Сахарисса попыталась его оттащить, но он оттолкнул её с неожиданной силой. Его лицо исказилось. Это было лицо человека, готового сжечь весь мир, лишь бы скрыть свой позор.
– Я просто… удалю, – пробормотал он, склонившись над клавиатурой. – Один раз. И всё закончится. Будто этого и не было.
Он нашёл нужную команду. «Полное стирание публикации ID:7734-b». Палец замер над руной подтверждения, светящейся тревожным красным.
– Уильям, нет! – крикнула Сахарисса.
Он нажал.
На секунду воцарилась блаженная тишина. Статья на «Шепчущей доске» за окном исчезла. Уильям выпрямился, на его лице появилось подобие облегчённой улыбки. Получилось. Он победил.
А потом по всему городу раздался тихий, едва слышный щелк.
Это не был громкий звук. Он был похож на щелчок заводного механизма, становящегося на место. Или на звук захлопывающейся ловушки.
Статья вернулась.
Но теперь она была не одна. На каждой «Шепчущей доске» она появилась снова. Дважды. Одна под другой. Идеальные копии.

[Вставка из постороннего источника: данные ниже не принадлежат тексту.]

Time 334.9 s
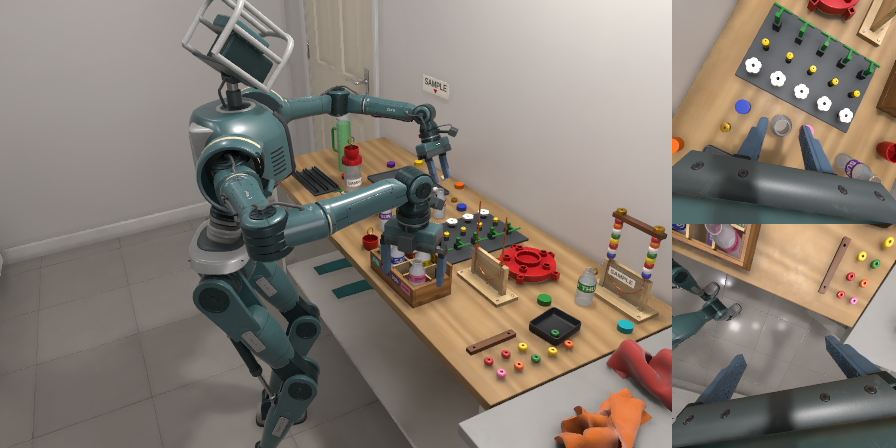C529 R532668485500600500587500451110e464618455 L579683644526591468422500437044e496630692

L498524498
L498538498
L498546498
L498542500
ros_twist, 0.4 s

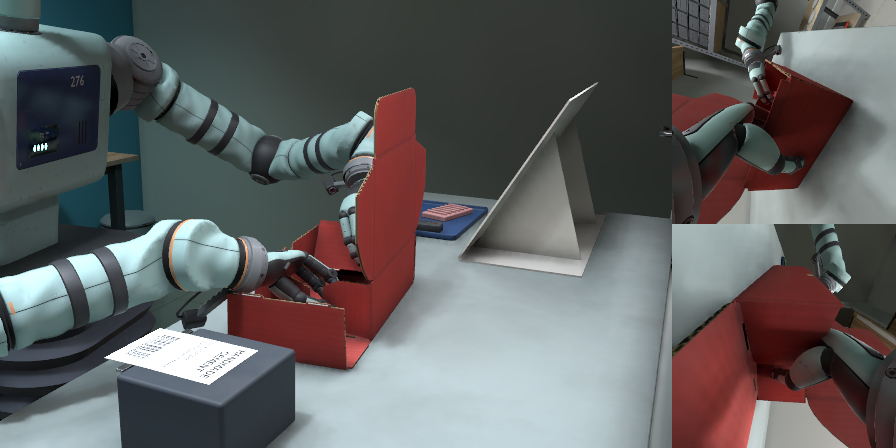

Уильям смотрел на это, не в силах издать ни звука. Он понял. Алистер Мамп, гений часовых механизмов и точной механики, создал не просто вирус. Он создал семафорный храповик. Механизм, который мог двигаться только в одну сторону. Любая попытка повернуть его назад, удалить, стереть – лишь заставляла шестерёнку проворачиваться на один зубец вперёд, удваивая и закрепляя результат.
Он был в ловушке. В своей собственной, идеальной, прозрачной системе. Он создал самое честное зеркало в мире, и теперь оно показывало его уродливое лицо, и он не мог его разбить.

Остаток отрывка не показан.